How Dunning’s paradigm and Vernon’s product life theory covers Foreign Direct Investment

How Dunning’s paradigm and Vernon’s product life theory covers Foreign Direct Investment

For the international economic system to grow and meaningful development to be achieved, Foreign Direct Investment must be the catalyst that drives this.  However, it is important to understand that FDI does not translate to automatic economic development.  For these benefits to be realized, the international investment architecture together with the national policies of the developing countries that want to attract Direct Foreign investment have to be right (Daniels &Radebaugh, 2009). Since most of the Foreign Direct Investments originate from the developed countries, they have to contribute to establishing an enabling environment. They can do that by helping their developing counterparts to access international markets, as well as the latest technology available, provide development assistance, and help develop an international framework that ensures multinationals operate in a business-friendly environment.  In this paper, I will be interrogating the theory between Dunning’s OLI paradigms or Vernon’s Product Life Cycle that offers the best explanation as to why foreign direct investment takes place from developed nations to the developing ones.

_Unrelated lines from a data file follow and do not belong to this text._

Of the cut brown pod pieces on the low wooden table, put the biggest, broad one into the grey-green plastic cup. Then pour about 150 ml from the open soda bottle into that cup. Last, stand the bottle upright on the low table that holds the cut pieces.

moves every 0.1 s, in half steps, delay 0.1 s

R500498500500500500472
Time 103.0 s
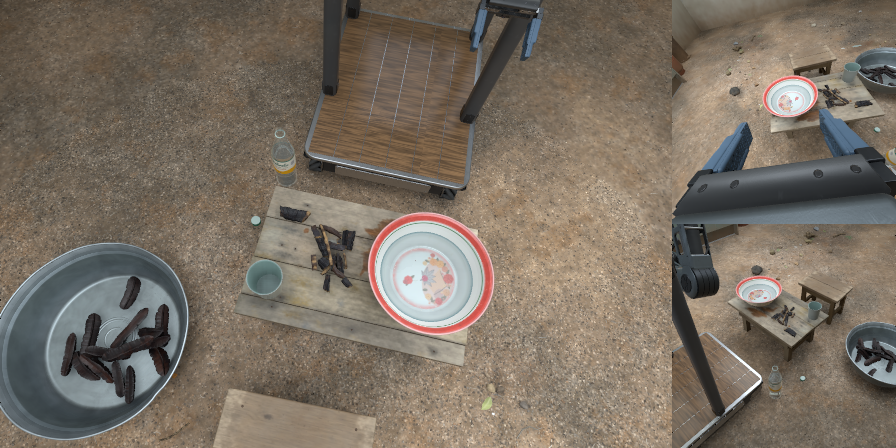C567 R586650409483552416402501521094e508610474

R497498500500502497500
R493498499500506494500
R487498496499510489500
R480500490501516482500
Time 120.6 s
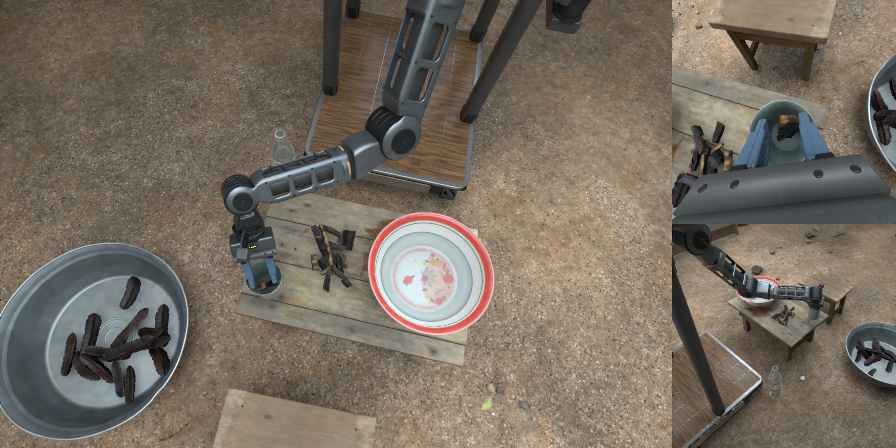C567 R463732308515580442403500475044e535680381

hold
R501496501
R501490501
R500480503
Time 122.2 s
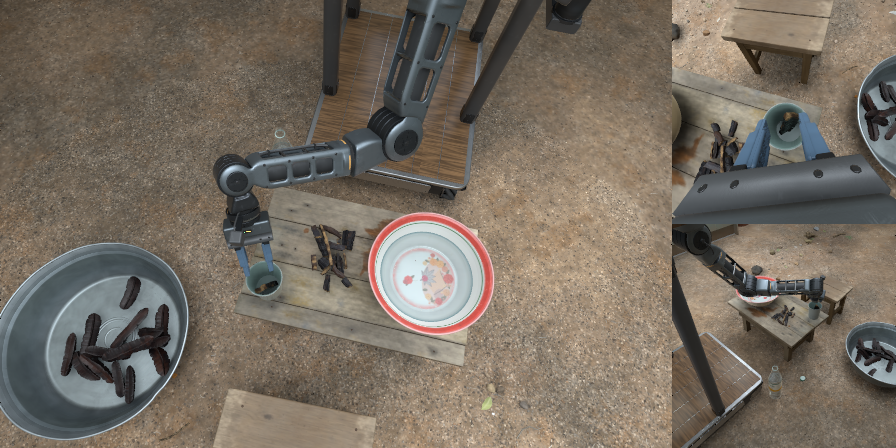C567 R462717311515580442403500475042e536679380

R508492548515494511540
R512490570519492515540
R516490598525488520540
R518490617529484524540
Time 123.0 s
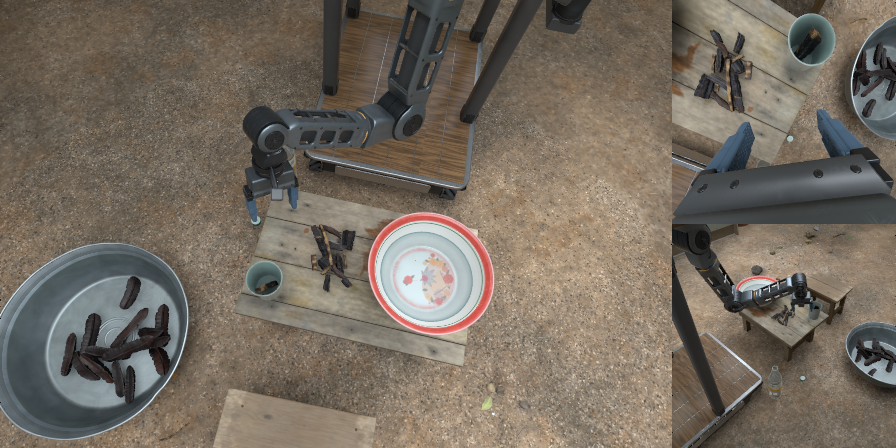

Foreign Direct Investment Trends            The late nineties to early two thousand saw the rise in direct foreign investment; however, most of these direct investments were not from developed countries to the developing ones. In sharp contrast to that expectation, only a small fraction of these FDI went to developing nations. Statistics show that in the year 2000, the total inflows of direct foreign Investment stood at $1. 3 trillion dollars. This number is said to have been four times what it was in the mid-nineties (Nocke, & Stephen 2008, 530). The interesting part, however, was that out of the total foreign direct investment, 80% went to developed countries, while 90% of the development came from the developed countries (Nocke, & Stephen 2008, 530).  Studies further reveal that the small amount of FDI that goes abroad is unevenly distributed with the bulk of it going to Asia and Latin America. Although the amount of Direct Foreign Investment that comes from developed countries can be regarded as small, it is a significant portion to the developing countries given the size and the level of development of their economies.